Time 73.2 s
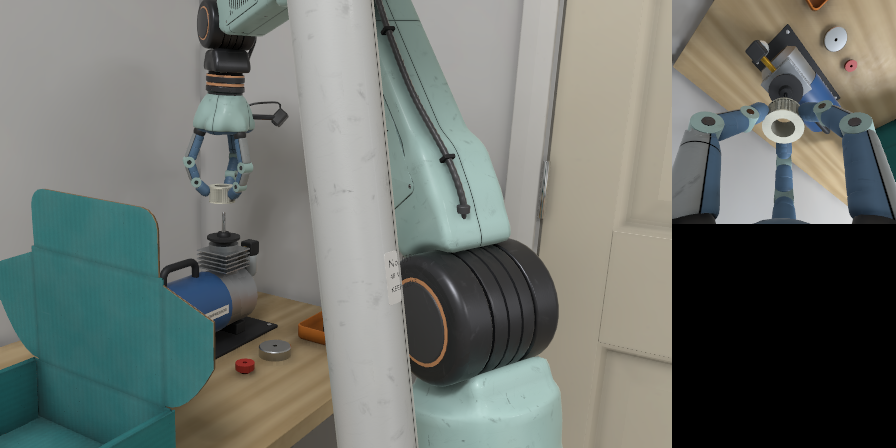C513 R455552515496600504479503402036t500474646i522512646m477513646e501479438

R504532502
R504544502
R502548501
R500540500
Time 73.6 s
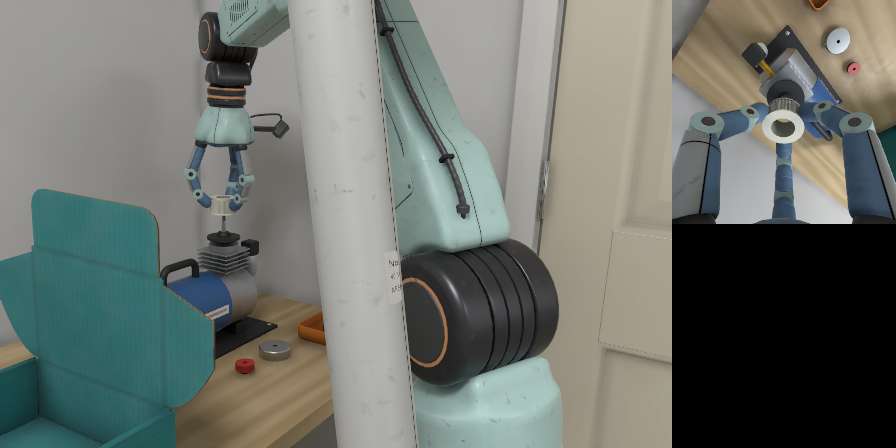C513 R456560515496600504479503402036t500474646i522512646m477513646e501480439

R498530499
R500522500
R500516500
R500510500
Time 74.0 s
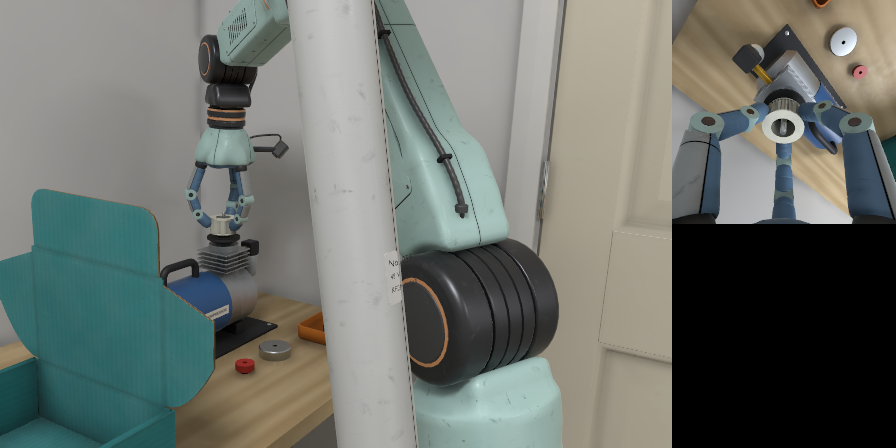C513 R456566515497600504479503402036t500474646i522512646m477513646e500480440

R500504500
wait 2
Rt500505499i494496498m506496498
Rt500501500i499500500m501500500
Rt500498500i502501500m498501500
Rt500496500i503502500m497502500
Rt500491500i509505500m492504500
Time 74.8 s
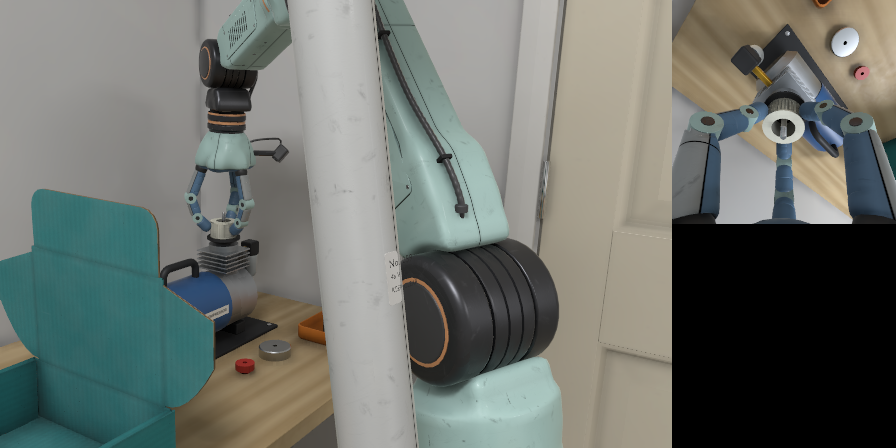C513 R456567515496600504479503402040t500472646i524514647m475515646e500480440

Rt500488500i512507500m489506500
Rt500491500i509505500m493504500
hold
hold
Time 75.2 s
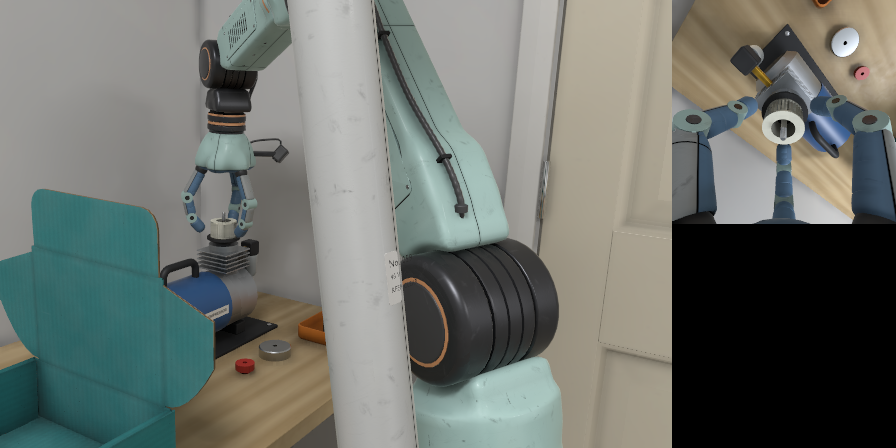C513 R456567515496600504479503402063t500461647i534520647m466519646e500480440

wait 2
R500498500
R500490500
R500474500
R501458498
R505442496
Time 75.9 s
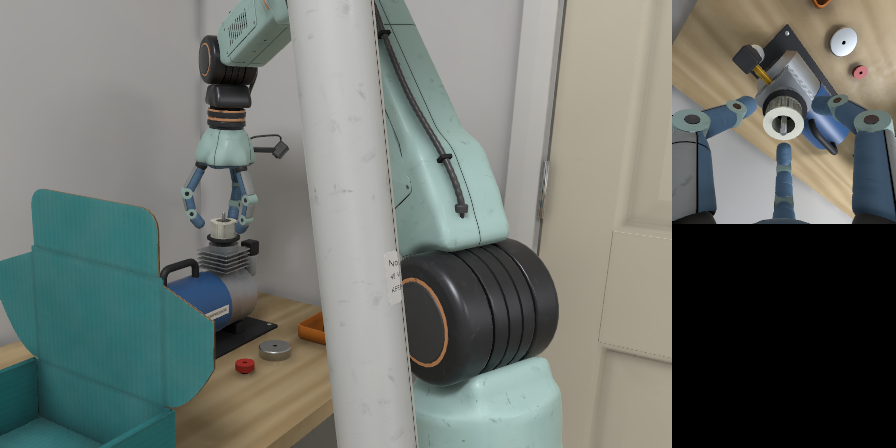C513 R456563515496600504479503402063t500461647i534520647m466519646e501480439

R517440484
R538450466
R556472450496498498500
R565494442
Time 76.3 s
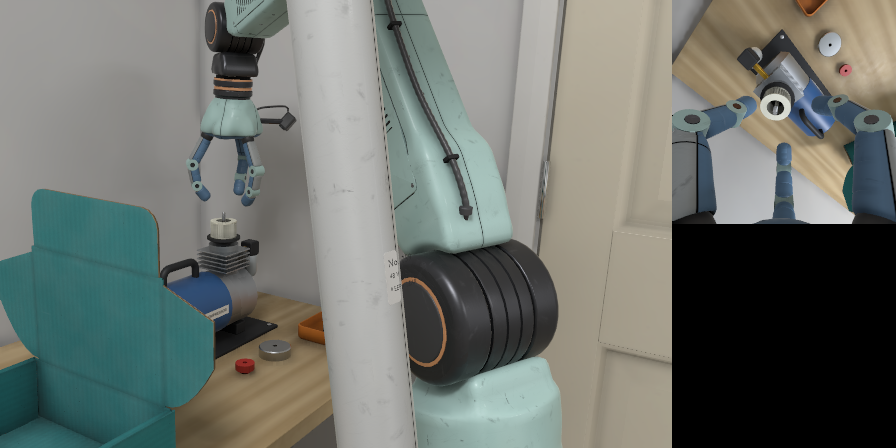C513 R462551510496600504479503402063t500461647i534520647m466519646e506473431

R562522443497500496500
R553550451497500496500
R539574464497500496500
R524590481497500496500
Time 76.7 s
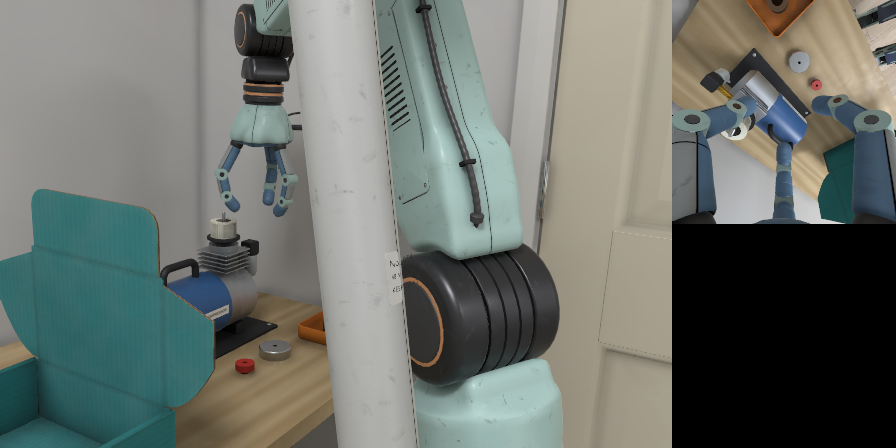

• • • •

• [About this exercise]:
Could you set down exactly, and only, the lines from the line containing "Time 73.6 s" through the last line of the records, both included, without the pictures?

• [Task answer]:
Time 73.6 s
C513 R456560515496600504479503402036t500474646i522512646m477513646e501480439

R498530499
R500522500
R500516500
R500510500
Time 74.0 s
C513 R456566515497600504479503402036t500474646i522512646m477513646e500480440

R500504500
wait 2
Rt500505499i494496498m506496498
Rt500501500i499500500m501500500
Rt500498500i502501500m498501500
Rt500496500i503502500m497502500
Rt500491500i509505500m492504500
Time 74.8 s
C513 R456567515496600504479503402040t500472646i524514647m475515646e500480440

Rt500488500i512507500m489506500
Rt500491500i509505500m493504500
hold
hold
Time 75.2 s
C513 R456567515496600504479503402063t500461647i534520647m466519646e500480440

wait 2
R500498500
R500490500
R500474500
R501458498
R505442496
Time 75.9 s
C513 R456563515496600504479503402063t500461647i534520647m466519646e501480439

R517440484
R538450466
R556472450496498498500
R565494442
Time 76.3 s
C513 R462551510496600504479503402063t500461647i534520647m466519646e506473431

R562522443497500496500
R553550451497500496500
R539574464497500496500
R524590481497500496500
Time 76.7 s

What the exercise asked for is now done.